ソバ作付で地産地消を推進しよう(長野県南木曽町、大桑村)
2013年02月21日
長野県南木曽町と大桑村は県最南部にある、岐阜県境の中山間地域である。長く利用されていなかった水田を耕してソバを栽培し、地産地消を行い、荒廃地解消のPRもしたいと両町村の農業委員会が呼びかけ、耕作放棄地解消にクボタeプロジェクトの支援が始まった。実施の主体は両町村農業委員会を中心に、両役場、県木曽農業改良普及センターが連携する。

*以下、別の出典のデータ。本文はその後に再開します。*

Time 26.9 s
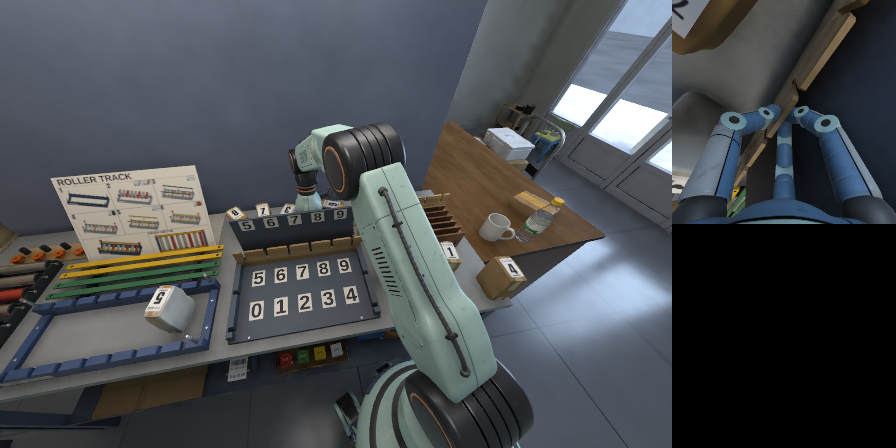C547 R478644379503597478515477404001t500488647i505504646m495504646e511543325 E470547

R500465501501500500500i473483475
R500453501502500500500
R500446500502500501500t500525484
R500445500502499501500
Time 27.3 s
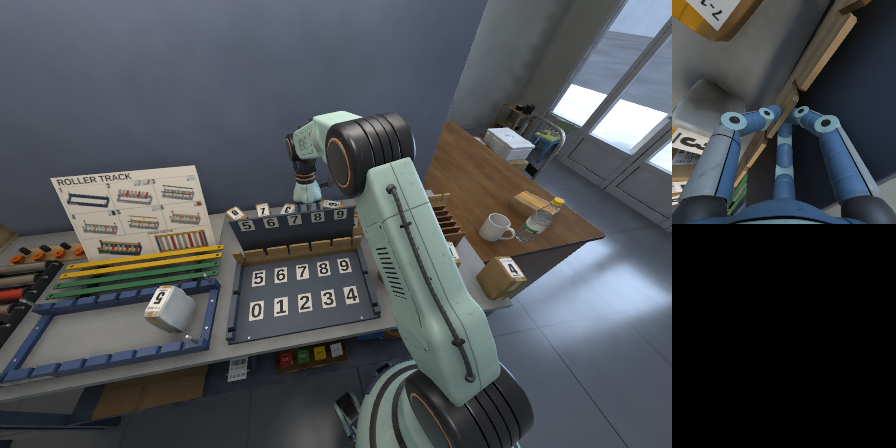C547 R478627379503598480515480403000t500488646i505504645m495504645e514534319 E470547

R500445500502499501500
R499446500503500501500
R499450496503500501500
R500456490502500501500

耕作放棄地解消の対象地は、1)長野県南木曽町吾妻地区蘭(アララギ)集落の62a(20年以上作付がなかった田26aを含む)と、2)同大桑村野尻地区川向集落の18a(15年ほど作付がなかった)で、どちらも平坦地。南木曽町の対象地では、夏場の繁殖和牛放牧が行われていた。
左 :林に囲まれた南木曽町の現地。遠くに繁殖和牛が放牧されている
右 :(南木曽町)牛が放牧してあったため雑草は少ない
実施された作業は以下の通り。
根切り、整地、抜根を事前にすませ、7月25日に耕起と肥料散布、土壌改良材も散布した。強力なプラウ耕で、強力なアシの根も見事に処理された。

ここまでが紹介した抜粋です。